En ce temps-là, Jésus disait à ses disciples : « Je vous le dis : Quiconque se sera déclaré pour moi devant les hommes, le Fils de l’homme aussi se déclarera pour lui devant les anges de Dieu. Mais celui qui m’aura renié en face des hommes sera renié à son tour en face des anges de Dieu. Quiconque dira une parole contre le Fils de l’homme, cela lui sera pardonné ; mais si quelqu’un blasphème contre l’Esprit Saint, cela ne lui sera pas pardonné. Quand on vous traduira devant les gens des synagogues, les magistrats et les autorités, ne vous inquiétez pas de la façon dont vous vous défendrez, ni de ce que vous direz. Car l’Esprit Saint vous enseignera à cette heure-là ce qu’il faudra dire. »

Homélie

Il est des pages de l’Ecriture plus mystérieuses que d’autres et celle que nous venons de lire l’est particulièrement, qui semble contenir des contradictions et parler de réalités dont nous pouvons nous demander de quoi au juste Jésus veut bien parler !

Le Fils de l’Homme reniera celui qui l’aura renié. On se dit que son compte est bon ! Mais ce n’est pas si évident puisque juste après Jésus dit que celui qui parle contre le Fils de l’Homme, il lui sera pardonné. Alors, cet homme qui renie ou parle mal du Fils de l’Homme est-il sauvé ou pas ?

Et puis Jésus semble opposer ensuite deux types de péché : la parole contre le Fils de l’Homme qui serait pardonnable et le blasphème contre l’Esprit qui est irrémissible ! Le Fils de Dieu serait-il plus tolérant que le Saint-Esprit ? Qu’est-ce donc que ce péché si grave qu’il ne peut être pardonné ?

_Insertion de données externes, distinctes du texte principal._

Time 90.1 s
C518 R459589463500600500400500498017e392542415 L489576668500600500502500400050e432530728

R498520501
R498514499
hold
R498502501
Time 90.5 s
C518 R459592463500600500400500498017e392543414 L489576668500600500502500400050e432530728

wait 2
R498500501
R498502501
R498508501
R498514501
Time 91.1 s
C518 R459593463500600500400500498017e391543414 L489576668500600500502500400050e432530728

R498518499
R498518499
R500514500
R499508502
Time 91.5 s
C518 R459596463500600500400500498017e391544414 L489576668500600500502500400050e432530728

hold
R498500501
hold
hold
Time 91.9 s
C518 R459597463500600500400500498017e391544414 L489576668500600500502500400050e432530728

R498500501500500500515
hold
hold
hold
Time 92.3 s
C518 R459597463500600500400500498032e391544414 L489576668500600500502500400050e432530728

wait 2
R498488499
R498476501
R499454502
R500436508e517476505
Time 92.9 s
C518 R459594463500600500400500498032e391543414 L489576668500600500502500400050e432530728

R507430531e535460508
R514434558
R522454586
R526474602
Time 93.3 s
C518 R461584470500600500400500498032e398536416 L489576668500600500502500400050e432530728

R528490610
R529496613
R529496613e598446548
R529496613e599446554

De nombreuses explications ont été données de ces paroles du Christ : il parlerait de deux moments distincts de la prédication du Royaume (le temps de la mission terrestre de Jésus pendant son ministère public, où il serait excusable de ne pas le reconnaître, et le temps de la mission inspirée par l’Esprit après la résurrection du Christ, où cela deviendrait inexcusable) ou de deux actes de reconnaissance de l’action de Jésus (on peut méconnaître l’identité du Fils de l’Homme, mais on ne peut pas nier l’œuvre de l’Esprit Saint qui s’opère par lui), ou de deux moments de la vie du croyant (avant sa découverte de la Vérité qu’est Jésus et après sa conversion et son accueil de la grâce), ou bien encore il s’agirait d’une 3ème catégorie de péché, une sorte de péché « très mortel », à côté des péchés véniels et mortels.

Mais tout cela semble demeurer en contradiction avec notre foi et notre espérance, notre confiance en la miséricorde de Dieu, dont nous osons croire, que lors bien même que notre cœur nous condamne, Dieu est plus grand que notre cœur, et qu’à tout pécheur, miséricorde, comme le dit le bon sens de la foi.

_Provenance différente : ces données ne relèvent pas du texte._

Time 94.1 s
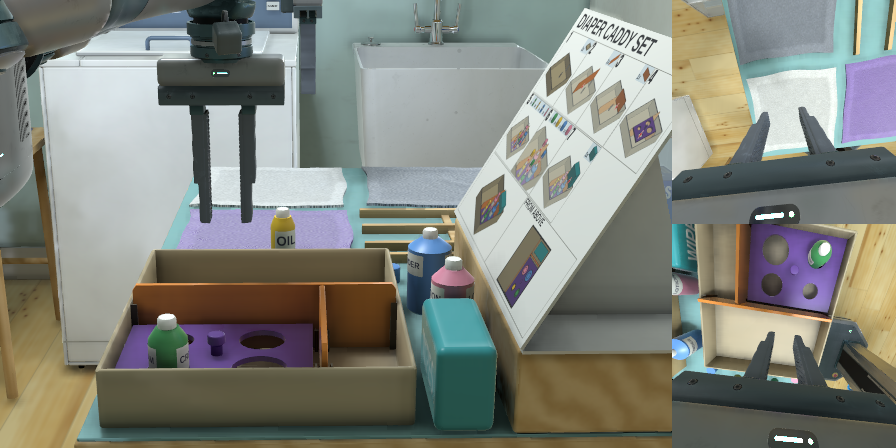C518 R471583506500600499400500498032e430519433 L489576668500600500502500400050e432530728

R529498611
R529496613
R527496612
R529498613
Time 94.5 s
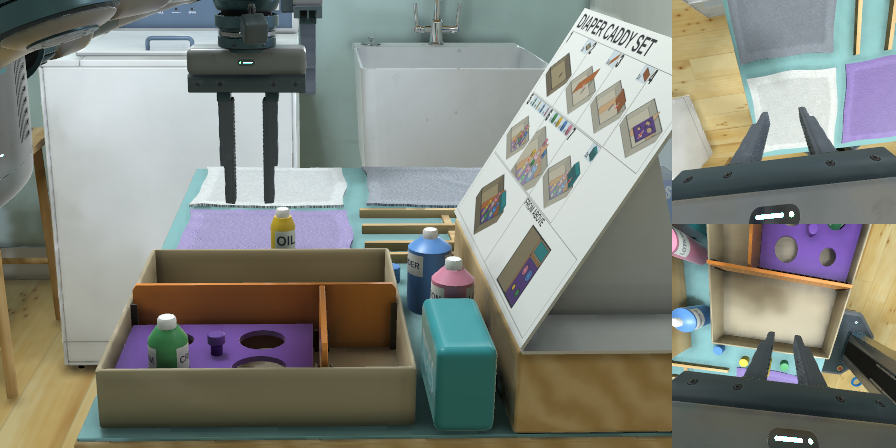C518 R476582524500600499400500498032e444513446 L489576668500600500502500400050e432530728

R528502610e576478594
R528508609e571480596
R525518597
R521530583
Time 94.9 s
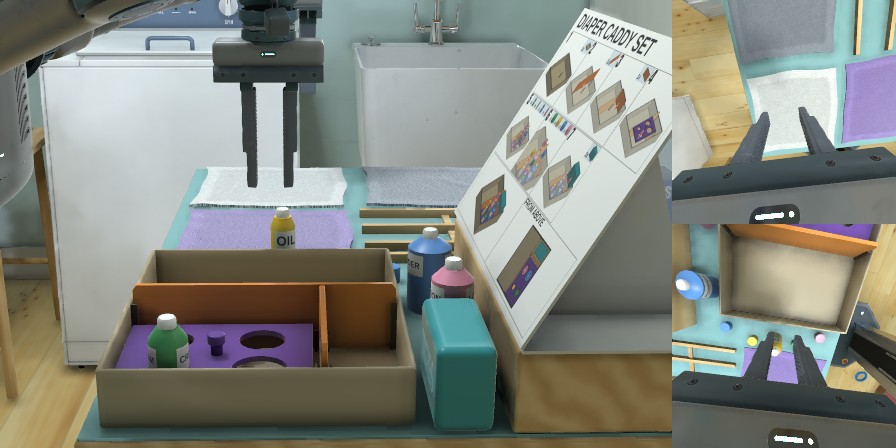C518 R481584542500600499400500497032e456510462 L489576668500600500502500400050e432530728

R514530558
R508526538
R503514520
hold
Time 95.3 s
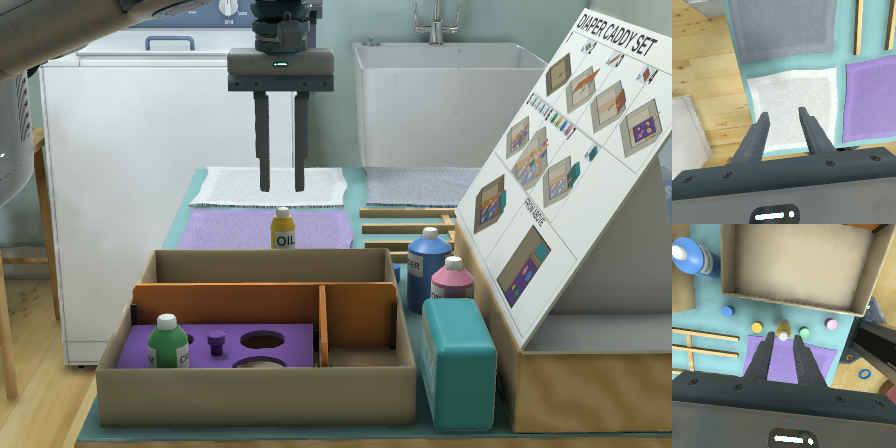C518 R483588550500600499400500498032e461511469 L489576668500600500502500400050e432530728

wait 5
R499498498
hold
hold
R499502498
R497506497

Les Pères de l’Eglise ont beaucoup réfléchi sur le sujet et voici comment un auteur résumait leur pensée : « Les pères disaient avec raison : ‘Le seul péché sans rémission est le péché sans repentir’. Ainsi, le refus de se repentir jusqu’à la mort est le seul péché impardonnable. Or personne ne peut se repentir sans l’action de l’Esprit-Saint qui « convaincra le monde en ce qui concerne son péché » (Jn 16,8). C’est Lui qui guide et encourage l’homme dans la vie spirituelle, Il est la force qui aide à toute bonne œuvre. Personne ne peut accomplir d’œuvre spirituelle sans l’association de l’Esprit-Saint. Blasphémer contre l’Esprit-Saint, c’est le refus radical et continuel de son action d’où découle le refus du repentir et des bonnes actions. » (Pape copte Chénouda III)

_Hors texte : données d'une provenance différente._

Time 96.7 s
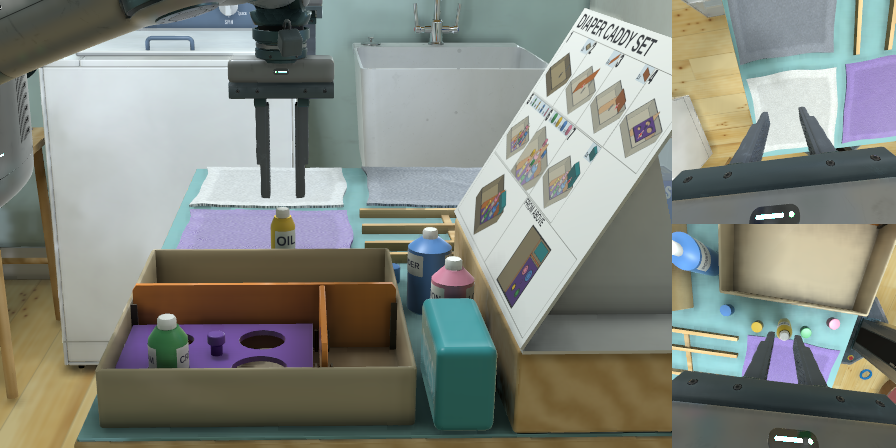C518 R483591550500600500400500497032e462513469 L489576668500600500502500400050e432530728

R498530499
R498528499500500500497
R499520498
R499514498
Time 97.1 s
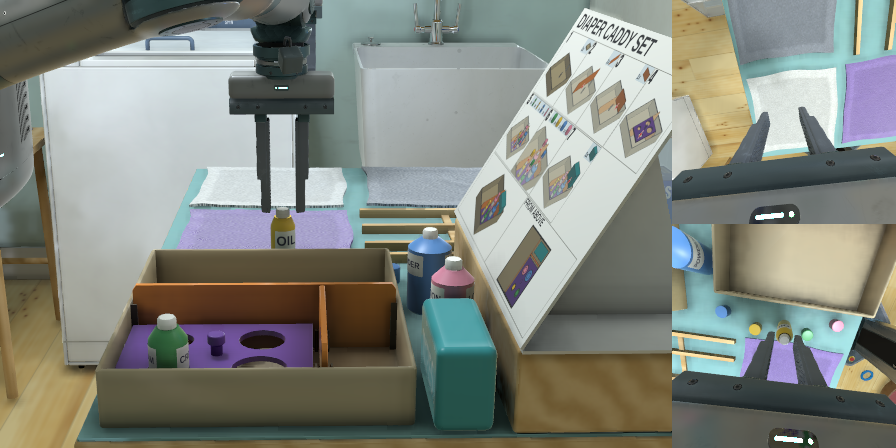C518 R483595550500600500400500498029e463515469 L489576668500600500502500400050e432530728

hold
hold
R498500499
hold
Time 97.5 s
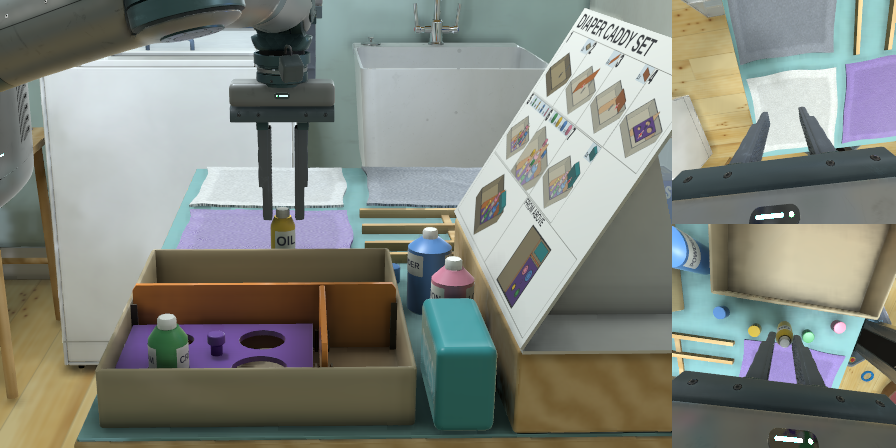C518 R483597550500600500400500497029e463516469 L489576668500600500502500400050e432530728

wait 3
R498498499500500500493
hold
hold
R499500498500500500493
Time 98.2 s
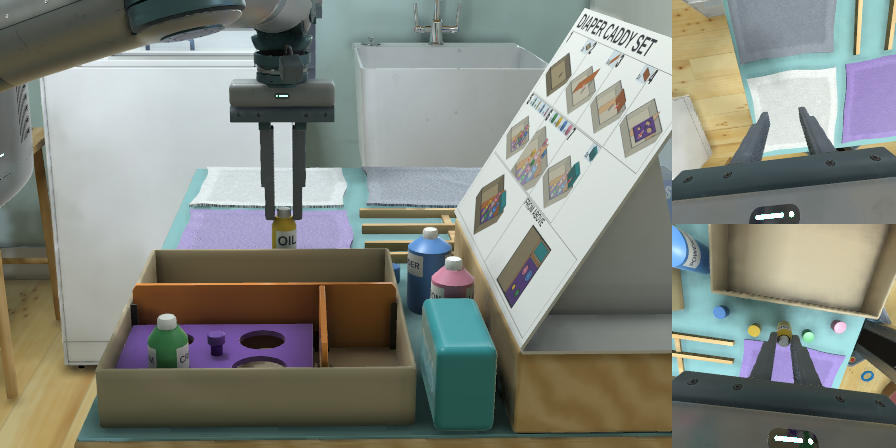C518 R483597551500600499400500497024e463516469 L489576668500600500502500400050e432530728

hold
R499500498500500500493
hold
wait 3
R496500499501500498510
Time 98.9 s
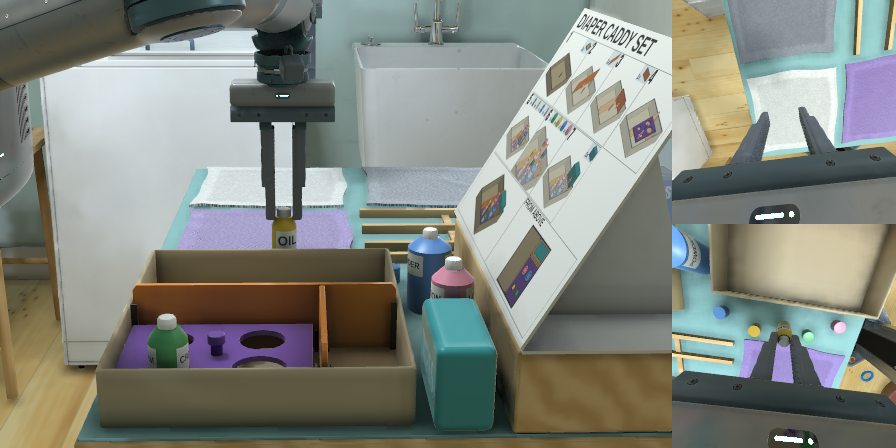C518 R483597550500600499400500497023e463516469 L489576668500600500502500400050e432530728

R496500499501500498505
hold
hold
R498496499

Si c’est impardonnable, ce n’est pas parce que Dieu ne veut pas pardonner, mais c’est parce qu’il ne peut pas, puisque nous refusons son Esprit inspirer notre vie et notre désir d’accueillir son pardon.Les phrases que nous adresse le Christ ce matin nous disent donc qu’il faut prendre sa Parole au sérieux, ne pas avoir peur de regarder ce qui dans notre vie est incohérent, incompatible avec sa parole d’amour, sinon nous serions des hypocrites et des tartuffes (qui voudrions faire du Fils de l’homme le complice de notre péché). Il s’agit de laisser la puissance de l’Esprit nous inspirer un désir de faire ce qui est bien, faire la volonté de Dieu, accueillir son pardon. Le seul obstacle à la puissance de l’amour de Dieu, ce n’est pas le poids de nos fautes, même pas notre désespoir voire la peur devant leur gravité, c’est le refus de son amour. C’est cet Esprit d’amour que nous devons laisser agir en nous. Amen.

"Cette Famille est là, qui avec vous chemine"

Francis Jammes, né à Tournay (Hautes Pyrénées) le 2/12/1868 et mort à Hasparren (Basses Pyrénées) le 1/11/1938 est un poète, romancier, dramaturge et critique français. 

On peut situer en 1905 sa « conversion » au catholicisme (en fait, son retour à une pratique religieuse) : à La Bastide-Clairence, le 7 juillet, Claudel, de retour de Chine, sert la messe qui marque l'événement. Sa poésie devient plus religieuse et dogmatique.

En octobre 1907, à 39 ans, il se fiance (à Lourdes) et épouse (à Bucy-le-long dans l'Aisne) une fervente admiratrice Geneviève Goedorp. Le couple aura sept enfants, l'aînée, Bernadette (par référence à sainte Bernadette et Lourdes), le quatrième, Paul, à cause de Claudel. 

En 1905, parait le recueil « l’Eglise habillée de feuilles », comprenant de nombreux poèmes dont celui ci-dessous. 

Olivier (Lyon) – Val de Rhône et Saône

Au crépuscule, à l’heure où le silence saint

De la chapelle, par un mariage divin,

S’unit aux boiseries qu’orne un chemin de croix,

Enfumées du parfum des encens séculaires…

Quand l’ombre rejoint l’eau dans le bénitier froid…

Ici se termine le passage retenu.